Einerseits dürfe ein „Mehr an Flexibilität nicht gleichbedeutend sein mit einem Aufweichen von Kriterien, einem Wettbewerb in den Mitgliedsstaaten nach unten hinsichtlich der Qualität der Umweltleistungen“, forderte Klöckner. Die Kriterien müssten „effizient, zielgerichtet und überprüfbar“ sein. Andererseits seien „Verständlichkeit und Praktikabilität entscheidend. Im Sinne eines besseren Natur- und Klimaschutzes geht es darum, dass die Leistungen für die Bäuerinnen und Bauern in der Praxis umsetzbar sind - unabhängig der Betriebsgröße.“  

Häusling: Von Klöckner kommen nur Verzögerungsfloskeln

Im Stellungskrieg der Positionen zur GAP-Reform kommen gewohnt kritische Tönen von den Grünen im Europaparlament. Der grüne Agrarpolitiker Martin Häusling wirft der EU-Kommission vor, sich mit dem Liefermodell davor zu drücken, konkret Stellung zu beziehen.

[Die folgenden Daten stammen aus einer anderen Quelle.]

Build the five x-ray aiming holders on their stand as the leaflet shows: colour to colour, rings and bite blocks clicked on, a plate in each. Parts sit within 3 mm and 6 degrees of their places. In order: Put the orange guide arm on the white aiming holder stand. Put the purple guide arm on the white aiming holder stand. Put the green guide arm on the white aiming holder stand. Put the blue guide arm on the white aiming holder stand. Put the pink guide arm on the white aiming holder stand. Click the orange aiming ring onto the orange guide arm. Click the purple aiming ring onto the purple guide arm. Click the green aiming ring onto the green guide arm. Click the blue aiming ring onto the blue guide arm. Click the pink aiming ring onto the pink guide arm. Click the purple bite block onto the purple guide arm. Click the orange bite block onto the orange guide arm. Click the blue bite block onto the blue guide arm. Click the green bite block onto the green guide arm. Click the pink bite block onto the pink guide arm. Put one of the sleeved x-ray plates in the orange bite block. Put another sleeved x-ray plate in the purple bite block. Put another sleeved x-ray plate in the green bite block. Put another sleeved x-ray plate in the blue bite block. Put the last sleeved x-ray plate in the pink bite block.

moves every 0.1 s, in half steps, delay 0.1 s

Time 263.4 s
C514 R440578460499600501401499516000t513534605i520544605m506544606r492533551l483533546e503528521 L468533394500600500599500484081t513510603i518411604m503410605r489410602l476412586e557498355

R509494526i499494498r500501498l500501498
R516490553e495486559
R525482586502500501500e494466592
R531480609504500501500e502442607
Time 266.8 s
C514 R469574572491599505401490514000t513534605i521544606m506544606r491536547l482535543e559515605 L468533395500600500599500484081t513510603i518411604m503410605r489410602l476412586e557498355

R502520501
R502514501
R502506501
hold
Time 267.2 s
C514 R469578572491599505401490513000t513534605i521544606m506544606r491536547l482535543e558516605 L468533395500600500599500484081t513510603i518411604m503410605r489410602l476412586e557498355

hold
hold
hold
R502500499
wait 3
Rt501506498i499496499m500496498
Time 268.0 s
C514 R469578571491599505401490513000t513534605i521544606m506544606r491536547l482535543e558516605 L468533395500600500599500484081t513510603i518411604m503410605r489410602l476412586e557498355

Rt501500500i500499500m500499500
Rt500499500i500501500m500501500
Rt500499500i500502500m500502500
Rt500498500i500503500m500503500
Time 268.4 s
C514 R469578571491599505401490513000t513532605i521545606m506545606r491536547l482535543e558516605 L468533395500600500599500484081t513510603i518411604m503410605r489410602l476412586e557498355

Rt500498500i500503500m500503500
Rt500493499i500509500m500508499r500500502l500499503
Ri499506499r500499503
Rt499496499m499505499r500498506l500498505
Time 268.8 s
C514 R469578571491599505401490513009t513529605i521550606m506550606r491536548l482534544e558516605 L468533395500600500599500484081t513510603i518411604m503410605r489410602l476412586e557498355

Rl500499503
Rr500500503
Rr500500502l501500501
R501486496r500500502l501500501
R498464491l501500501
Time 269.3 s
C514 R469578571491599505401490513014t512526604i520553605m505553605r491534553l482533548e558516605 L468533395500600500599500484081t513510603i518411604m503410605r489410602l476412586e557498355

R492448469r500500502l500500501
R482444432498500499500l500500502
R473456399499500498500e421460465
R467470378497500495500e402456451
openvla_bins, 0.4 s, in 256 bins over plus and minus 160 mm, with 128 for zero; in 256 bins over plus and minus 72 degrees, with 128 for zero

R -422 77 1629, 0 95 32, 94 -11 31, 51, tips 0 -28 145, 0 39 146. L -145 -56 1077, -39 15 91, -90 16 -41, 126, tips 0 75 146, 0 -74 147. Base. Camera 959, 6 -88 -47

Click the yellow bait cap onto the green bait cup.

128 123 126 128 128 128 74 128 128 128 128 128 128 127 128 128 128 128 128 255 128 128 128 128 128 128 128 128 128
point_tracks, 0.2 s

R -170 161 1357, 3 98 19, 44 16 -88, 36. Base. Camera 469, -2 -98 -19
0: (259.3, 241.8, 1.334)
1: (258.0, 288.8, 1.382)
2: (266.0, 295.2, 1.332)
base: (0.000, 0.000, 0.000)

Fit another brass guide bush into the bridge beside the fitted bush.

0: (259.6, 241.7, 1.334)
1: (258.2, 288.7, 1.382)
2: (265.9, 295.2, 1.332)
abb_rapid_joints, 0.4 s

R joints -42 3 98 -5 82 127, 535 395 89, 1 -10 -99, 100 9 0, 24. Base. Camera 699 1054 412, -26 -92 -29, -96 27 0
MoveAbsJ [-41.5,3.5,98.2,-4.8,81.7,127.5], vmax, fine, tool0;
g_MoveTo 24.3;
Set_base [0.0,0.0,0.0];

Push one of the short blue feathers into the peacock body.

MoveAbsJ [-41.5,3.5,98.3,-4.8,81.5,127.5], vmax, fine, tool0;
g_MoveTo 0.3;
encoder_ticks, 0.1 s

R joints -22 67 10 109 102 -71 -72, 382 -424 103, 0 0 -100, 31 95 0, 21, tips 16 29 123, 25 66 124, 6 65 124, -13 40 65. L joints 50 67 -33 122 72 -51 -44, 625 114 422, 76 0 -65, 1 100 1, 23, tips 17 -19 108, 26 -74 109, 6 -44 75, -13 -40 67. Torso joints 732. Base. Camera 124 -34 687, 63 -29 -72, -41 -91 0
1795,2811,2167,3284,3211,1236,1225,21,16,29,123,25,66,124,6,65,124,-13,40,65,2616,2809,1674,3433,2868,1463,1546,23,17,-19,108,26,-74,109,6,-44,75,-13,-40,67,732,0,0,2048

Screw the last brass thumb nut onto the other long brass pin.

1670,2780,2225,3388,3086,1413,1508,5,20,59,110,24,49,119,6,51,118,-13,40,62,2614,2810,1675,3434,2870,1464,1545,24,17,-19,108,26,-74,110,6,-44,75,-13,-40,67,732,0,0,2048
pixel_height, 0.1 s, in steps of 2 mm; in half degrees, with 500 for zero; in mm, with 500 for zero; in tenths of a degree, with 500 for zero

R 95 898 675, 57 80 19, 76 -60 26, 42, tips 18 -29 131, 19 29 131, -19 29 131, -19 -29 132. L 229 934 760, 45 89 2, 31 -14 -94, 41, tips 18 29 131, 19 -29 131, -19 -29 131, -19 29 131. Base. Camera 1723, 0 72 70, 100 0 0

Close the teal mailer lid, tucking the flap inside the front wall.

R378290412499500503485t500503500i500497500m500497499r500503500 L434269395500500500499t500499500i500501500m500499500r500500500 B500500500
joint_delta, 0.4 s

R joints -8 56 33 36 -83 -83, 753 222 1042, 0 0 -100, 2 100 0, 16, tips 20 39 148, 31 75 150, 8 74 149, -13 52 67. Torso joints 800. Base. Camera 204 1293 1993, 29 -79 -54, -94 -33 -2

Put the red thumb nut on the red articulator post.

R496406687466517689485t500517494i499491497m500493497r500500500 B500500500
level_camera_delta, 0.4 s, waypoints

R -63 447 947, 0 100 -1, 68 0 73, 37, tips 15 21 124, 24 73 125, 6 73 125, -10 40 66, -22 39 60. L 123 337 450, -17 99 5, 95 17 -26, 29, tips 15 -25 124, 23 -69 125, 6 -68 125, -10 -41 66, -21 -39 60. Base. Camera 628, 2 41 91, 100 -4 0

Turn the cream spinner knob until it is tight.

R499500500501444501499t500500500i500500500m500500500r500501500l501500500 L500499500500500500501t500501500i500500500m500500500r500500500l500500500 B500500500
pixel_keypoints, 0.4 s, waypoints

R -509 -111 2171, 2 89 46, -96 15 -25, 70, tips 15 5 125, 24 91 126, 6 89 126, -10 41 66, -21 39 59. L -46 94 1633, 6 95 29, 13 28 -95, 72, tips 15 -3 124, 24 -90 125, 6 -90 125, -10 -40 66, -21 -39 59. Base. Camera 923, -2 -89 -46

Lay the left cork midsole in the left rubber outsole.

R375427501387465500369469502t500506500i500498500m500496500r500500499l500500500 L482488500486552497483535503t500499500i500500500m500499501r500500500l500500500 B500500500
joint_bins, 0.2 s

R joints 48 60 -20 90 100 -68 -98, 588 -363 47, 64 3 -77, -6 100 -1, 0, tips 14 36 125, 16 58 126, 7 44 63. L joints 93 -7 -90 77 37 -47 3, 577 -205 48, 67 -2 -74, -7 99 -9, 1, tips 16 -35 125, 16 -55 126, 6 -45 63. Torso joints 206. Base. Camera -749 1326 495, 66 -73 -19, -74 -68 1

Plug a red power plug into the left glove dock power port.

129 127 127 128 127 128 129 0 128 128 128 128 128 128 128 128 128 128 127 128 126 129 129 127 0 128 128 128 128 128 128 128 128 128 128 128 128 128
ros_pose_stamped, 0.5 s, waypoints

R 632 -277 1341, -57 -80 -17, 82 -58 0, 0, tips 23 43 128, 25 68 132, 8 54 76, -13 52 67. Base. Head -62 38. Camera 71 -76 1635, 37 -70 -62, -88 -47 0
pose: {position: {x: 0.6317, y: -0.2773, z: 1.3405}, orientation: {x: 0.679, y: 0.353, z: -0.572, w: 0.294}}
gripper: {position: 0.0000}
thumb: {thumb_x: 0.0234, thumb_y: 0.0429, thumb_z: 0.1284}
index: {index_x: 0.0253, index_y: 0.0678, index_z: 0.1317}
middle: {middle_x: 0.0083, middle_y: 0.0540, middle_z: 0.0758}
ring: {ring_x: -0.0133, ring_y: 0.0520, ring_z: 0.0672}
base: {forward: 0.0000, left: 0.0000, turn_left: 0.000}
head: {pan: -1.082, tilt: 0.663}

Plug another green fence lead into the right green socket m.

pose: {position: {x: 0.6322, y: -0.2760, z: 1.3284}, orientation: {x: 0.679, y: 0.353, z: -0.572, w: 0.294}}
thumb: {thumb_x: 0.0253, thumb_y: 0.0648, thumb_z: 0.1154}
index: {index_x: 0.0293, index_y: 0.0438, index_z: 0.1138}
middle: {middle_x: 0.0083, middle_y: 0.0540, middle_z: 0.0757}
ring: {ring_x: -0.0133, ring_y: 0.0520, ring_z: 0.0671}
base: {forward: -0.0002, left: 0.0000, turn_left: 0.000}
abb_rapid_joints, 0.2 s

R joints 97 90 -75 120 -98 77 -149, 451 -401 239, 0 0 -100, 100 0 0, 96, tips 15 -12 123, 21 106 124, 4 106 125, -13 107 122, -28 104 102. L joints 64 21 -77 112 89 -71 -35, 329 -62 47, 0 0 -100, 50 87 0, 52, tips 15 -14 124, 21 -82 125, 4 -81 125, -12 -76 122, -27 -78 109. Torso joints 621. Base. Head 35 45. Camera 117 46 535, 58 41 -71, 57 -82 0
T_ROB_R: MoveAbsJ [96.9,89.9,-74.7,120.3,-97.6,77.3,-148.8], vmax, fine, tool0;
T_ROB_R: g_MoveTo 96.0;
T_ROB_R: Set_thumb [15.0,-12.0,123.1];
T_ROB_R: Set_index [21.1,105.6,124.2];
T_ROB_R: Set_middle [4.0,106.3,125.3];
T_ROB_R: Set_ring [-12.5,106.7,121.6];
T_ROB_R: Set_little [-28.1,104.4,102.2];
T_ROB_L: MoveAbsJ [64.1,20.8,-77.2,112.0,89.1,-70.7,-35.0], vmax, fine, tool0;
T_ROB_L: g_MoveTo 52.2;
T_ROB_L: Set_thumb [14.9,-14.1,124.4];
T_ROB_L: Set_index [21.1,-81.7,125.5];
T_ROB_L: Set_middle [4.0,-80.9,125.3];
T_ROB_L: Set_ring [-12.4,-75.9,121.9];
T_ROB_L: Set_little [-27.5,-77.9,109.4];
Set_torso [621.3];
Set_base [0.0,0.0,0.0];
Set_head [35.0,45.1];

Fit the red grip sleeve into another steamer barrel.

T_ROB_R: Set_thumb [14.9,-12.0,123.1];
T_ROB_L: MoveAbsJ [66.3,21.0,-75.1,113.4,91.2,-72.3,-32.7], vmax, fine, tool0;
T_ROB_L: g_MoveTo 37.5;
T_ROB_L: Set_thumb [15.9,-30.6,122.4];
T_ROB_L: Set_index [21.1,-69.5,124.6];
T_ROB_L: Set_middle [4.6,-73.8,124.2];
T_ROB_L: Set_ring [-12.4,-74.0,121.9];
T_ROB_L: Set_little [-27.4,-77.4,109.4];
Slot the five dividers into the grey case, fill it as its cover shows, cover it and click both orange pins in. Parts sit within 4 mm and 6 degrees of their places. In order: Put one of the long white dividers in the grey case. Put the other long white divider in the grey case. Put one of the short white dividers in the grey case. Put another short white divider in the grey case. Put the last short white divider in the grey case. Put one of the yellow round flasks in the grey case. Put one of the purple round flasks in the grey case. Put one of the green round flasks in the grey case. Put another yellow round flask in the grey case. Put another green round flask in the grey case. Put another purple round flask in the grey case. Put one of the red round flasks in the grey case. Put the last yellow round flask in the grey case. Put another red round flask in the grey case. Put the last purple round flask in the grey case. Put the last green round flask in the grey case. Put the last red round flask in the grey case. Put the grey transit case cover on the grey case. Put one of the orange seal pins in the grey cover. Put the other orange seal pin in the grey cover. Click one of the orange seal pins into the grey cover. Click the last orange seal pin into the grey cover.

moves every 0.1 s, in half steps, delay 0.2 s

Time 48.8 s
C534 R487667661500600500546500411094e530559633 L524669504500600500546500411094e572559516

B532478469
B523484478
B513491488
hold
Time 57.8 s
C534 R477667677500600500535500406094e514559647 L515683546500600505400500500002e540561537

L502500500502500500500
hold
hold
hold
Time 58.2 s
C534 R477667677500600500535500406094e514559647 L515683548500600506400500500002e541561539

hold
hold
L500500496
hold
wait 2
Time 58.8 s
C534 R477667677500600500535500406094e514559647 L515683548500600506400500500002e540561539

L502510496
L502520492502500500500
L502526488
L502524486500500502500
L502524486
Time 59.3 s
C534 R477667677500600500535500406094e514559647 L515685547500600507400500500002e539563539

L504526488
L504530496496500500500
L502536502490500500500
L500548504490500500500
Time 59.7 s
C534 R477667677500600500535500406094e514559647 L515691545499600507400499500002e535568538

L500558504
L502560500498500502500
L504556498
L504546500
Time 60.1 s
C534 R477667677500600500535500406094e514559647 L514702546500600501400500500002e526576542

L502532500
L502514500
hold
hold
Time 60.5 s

Von der Bundesregierung hätte Häusling wiederum erwartet, mit gutem Beispiel voranzugehen, statt sich „in Verzögerungsfloskeln zu verlieren“, wie er anlässlich des heutigen Agrarratstreffens mitteilte. „Gerade das Land, das bei seiner Bevölkerung den allergrößten Rückhalt für eine tiergerechtere, klimafreundlichere und ressourcenschützendere GAP hat, eiert herum und bezieht keine Stellung“, hält Häusling dem BMEL vor. Da die Kommission sich vor Vorgaben „weitgehend gedrückt hat“ und die Verantwortung „auf die Mitgliedstaaten verschiebt“, wären hier gerade diese gefragt, mit „ambitionierten Ideen gestaltend tätig zu werden“, beklagt Häusling.